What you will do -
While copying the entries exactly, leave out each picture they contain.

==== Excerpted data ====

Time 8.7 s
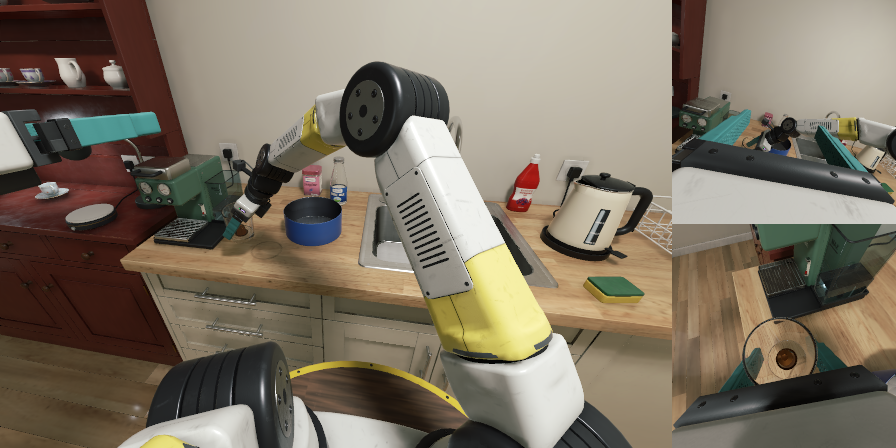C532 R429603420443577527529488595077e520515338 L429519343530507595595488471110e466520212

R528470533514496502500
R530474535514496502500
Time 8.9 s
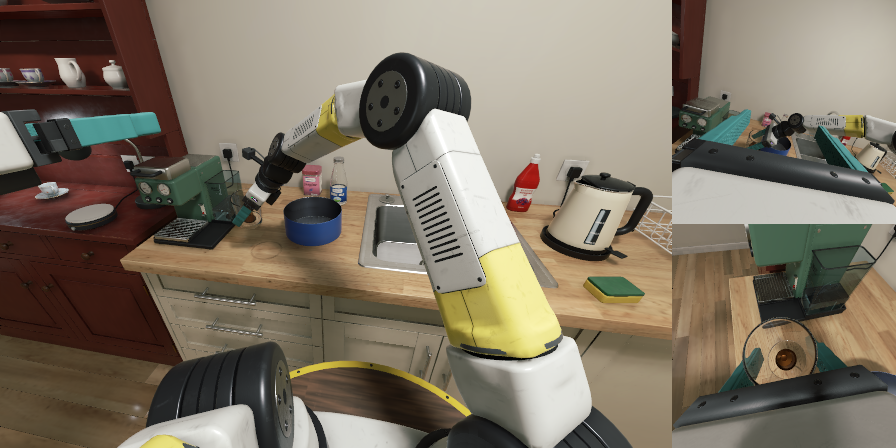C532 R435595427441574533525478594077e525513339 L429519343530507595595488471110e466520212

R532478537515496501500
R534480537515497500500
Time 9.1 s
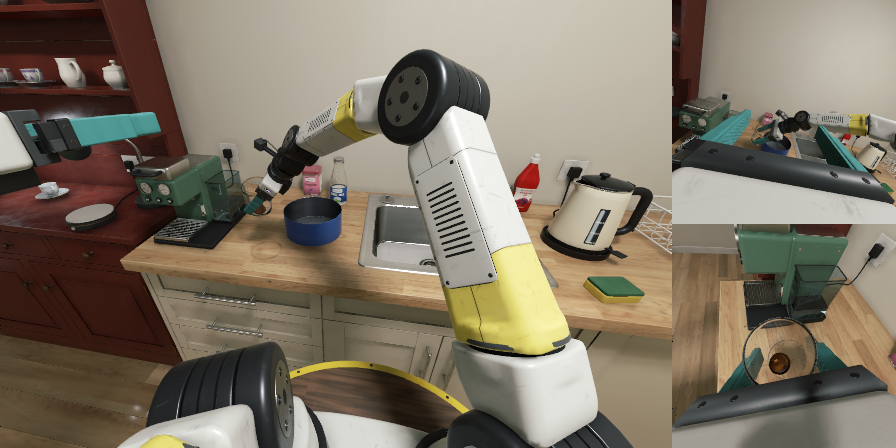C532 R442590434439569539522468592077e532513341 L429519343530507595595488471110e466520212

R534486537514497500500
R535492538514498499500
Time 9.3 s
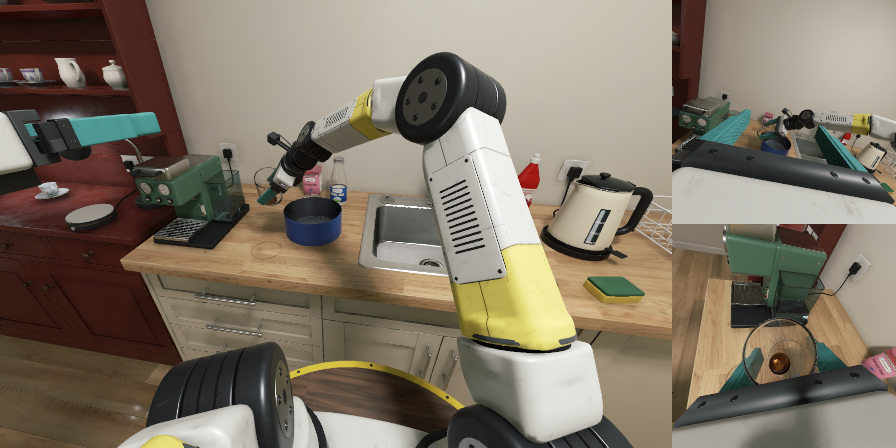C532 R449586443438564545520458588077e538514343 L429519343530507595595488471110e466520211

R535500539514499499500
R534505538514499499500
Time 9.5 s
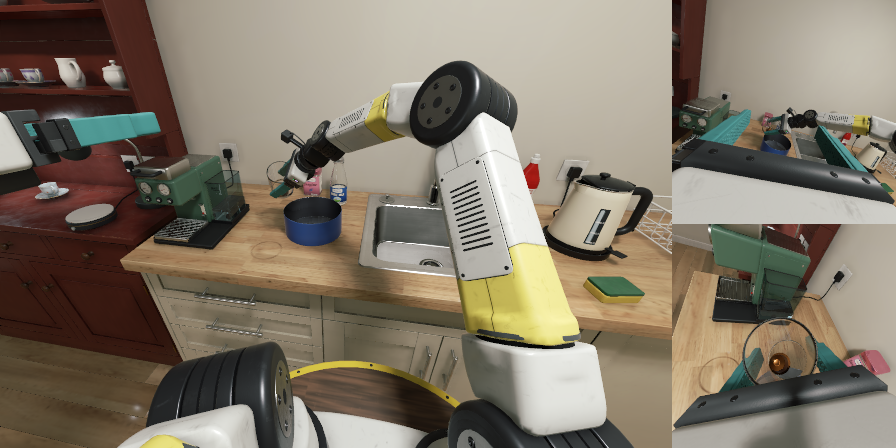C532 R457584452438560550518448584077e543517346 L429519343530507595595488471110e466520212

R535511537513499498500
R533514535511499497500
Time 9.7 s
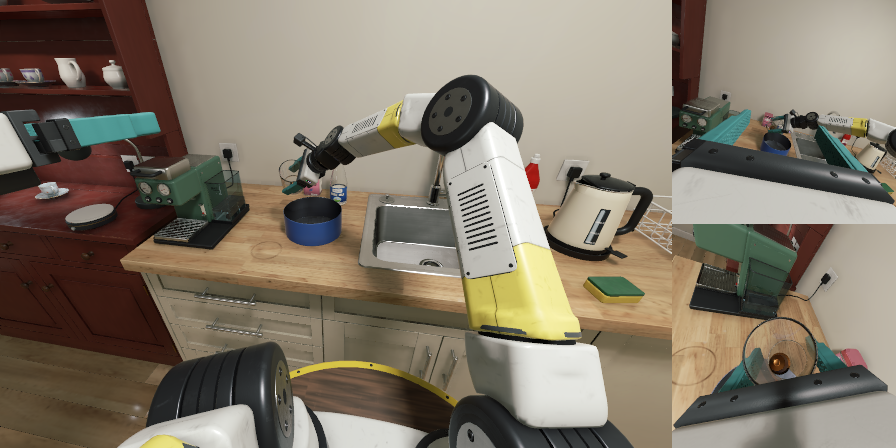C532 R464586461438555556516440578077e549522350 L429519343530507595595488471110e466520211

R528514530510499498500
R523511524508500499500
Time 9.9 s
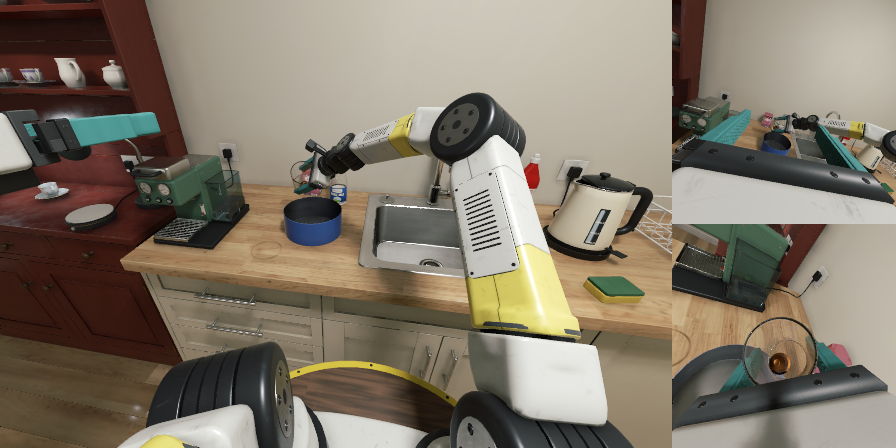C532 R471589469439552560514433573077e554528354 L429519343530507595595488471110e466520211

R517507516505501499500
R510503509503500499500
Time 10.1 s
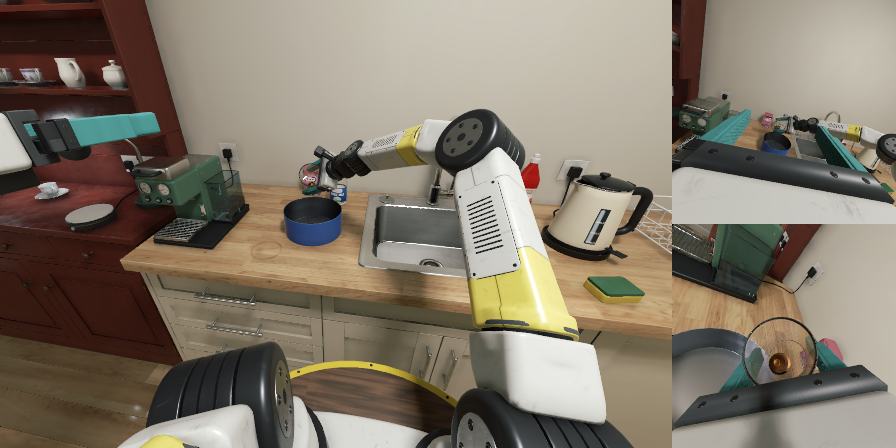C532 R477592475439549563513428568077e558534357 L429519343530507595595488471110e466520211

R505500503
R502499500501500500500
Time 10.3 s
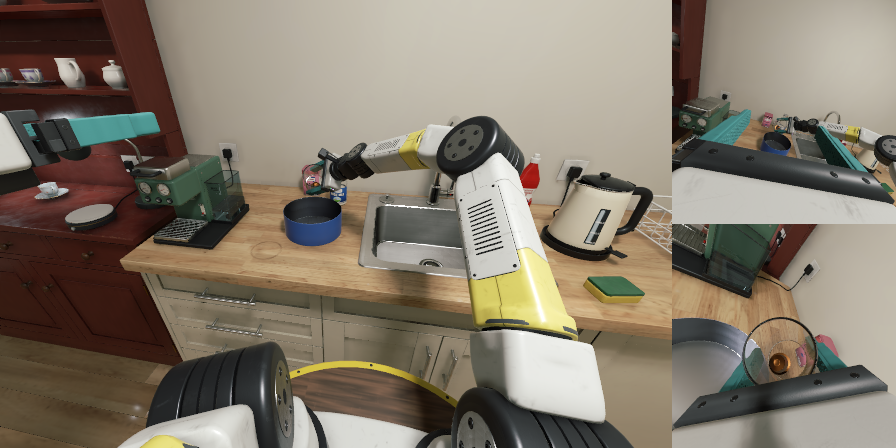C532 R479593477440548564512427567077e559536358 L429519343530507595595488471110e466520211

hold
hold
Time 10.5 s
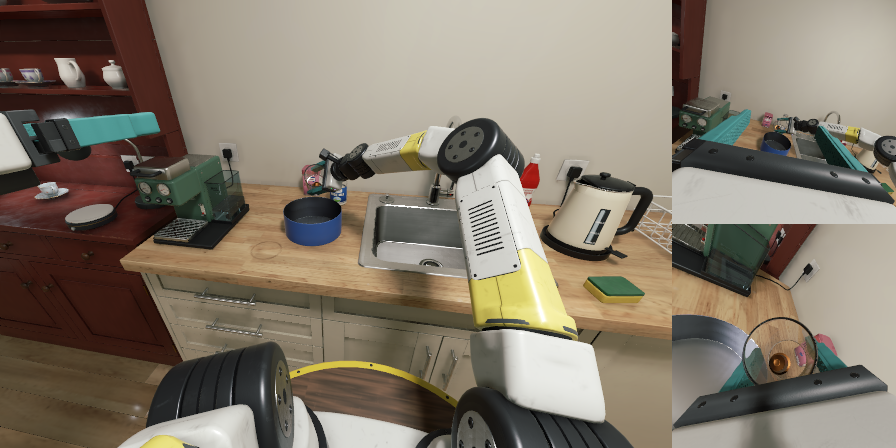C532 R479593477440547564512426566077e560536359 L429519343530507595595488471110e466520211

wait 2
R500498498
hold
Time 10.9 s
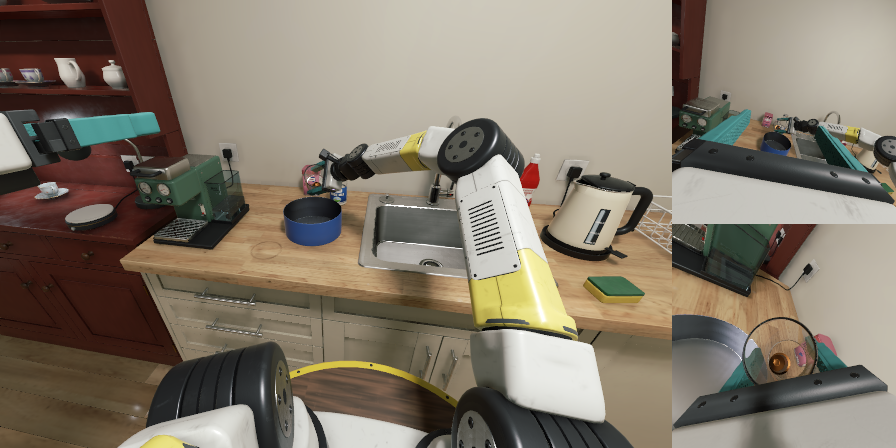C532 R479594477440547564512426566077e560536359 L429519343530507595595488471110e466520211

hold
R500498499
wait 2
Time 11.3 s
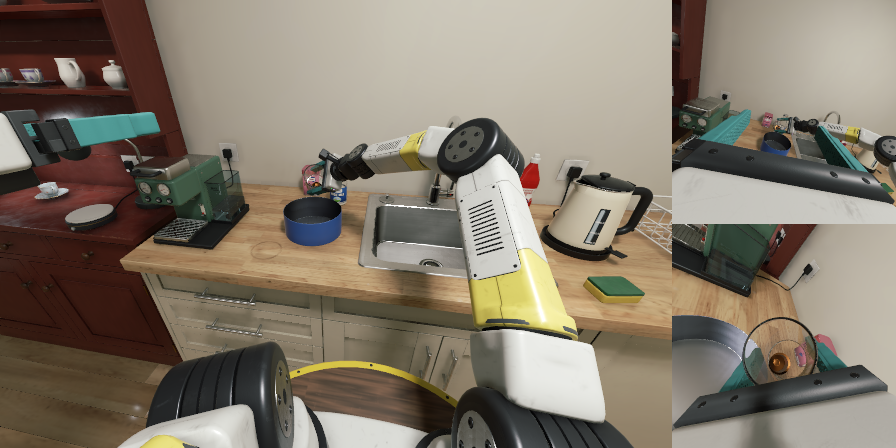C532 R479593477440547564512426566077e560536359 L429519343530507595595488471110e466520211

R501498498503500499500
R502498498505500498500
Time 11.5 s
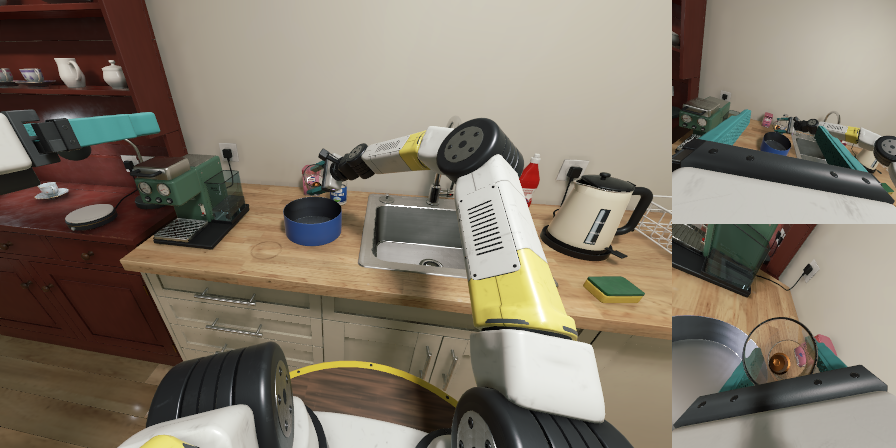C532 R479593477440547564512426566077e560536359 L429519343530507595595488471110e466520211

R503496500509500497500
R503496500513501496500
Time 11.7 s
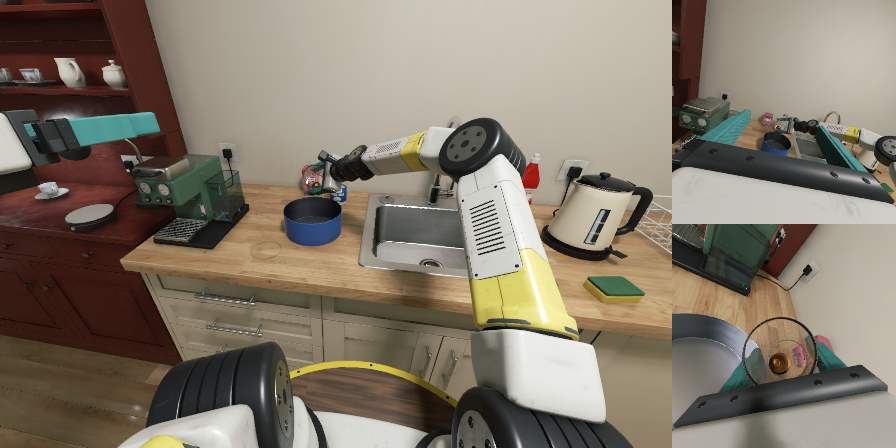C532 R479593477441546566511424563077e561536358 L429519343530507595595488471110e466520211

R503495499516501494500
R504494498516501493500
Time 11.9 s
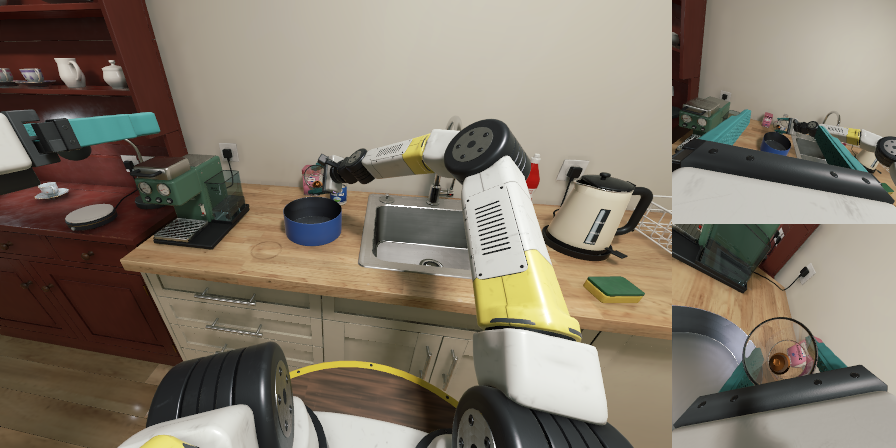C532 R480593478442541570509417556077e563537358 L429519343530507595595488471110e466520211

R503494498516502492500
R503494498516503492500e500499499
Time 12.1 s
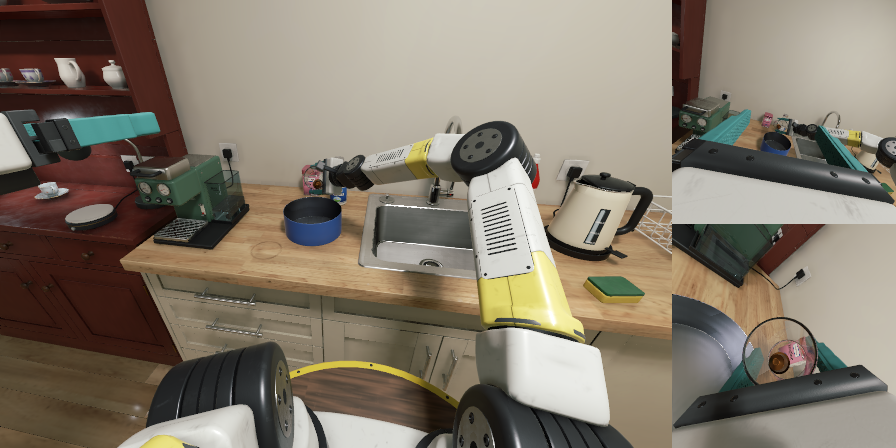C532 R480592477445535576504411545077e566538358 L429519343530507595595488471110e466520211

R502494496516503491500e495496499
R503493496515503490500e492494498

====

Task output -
Time 8.7 s
C532 R429603420443577527529488595077e520515338 L429519343530507595595488471110e466520212

R528470533514496502500
R530474535514496502500
Time 8.9 s
C532 R435595427441574533525478594077e525513339 L429519343530507595595488471110e466520212

R532478537515496501500
R534480537515497500500
Time 9.1 s
C532 R442590434439569539522468592077e532513341 L429519343530507595595488471110e466520212

R534486537514497500500
R535492538514498499500
Time 9.3 s
C532 R449586443438564545520458588077e538514343 L429519343530507595595488471110e466520211

R535500539514499499500
R534505538514499499500
Time 9.5 s
C532 R457584452438560550518448584077e543517346 L429519343530507595595488471110e466520212

R535511537513499498500
R533514535511499497500
Time 9.7 s
C532 R464586461438555556516440578077e549522350 L429519343530507595595488471110e466520211

R528514530510499498500
R523511524508500499500
Time 9.9 s
C532 R471589469439552560514433573077e554528354 L429519343530507595595488471110e466520211

R517507516505501499500
R510503509503500499500
Time 10.1 s
C532 R477592475439549563513428568077e558534357 L429519343530507595595488471110e466520211

R505500503
R502499500501500500500
Time 10.3 s
C532 R479593477440548564512427567077e559536358 L429519343530507595595488471110e466520211

hold
hold
Time 10.5 s
C532 R479593477440547564512426566077e560536359 L429519343530507595595488471110e466520211

wait 2
R500498498
hold
Time 10.9 s
C532 R479594477440547564512426566077e560536359 L429519343530507595595488471110e466520211

hold
R500498499
wait 2
Time 11.3 s
C532 R479593477440547564512426566077e560536359 L429519343530507595595488471110e466520211

R501498498503500499500
R502498498505500498500
Time 11.5 s
C532 R479593477440547564512426566077e560536359 L429519343530507595595488471110e466520211

R503496500509500497500
R503496500513501496500
Time 11.7 s
C532 R479593477441546566511424563077e561536358 L429519343530507595595488471110e466520211

R503495499516501494500
R504494498516501493500
Time 11.9 s
C532 R480593478442541570509417556077e563537358 L429519343530507595595488471110e466520211

R503494498516502492500
R503494498516503492500e500499499
Time 12.1 s
C532 R480592477445535576504411545077e566538358 L429519343530507595595488471110e466520211

R502494496516503491500e495496499
R503493496515503490500e492494498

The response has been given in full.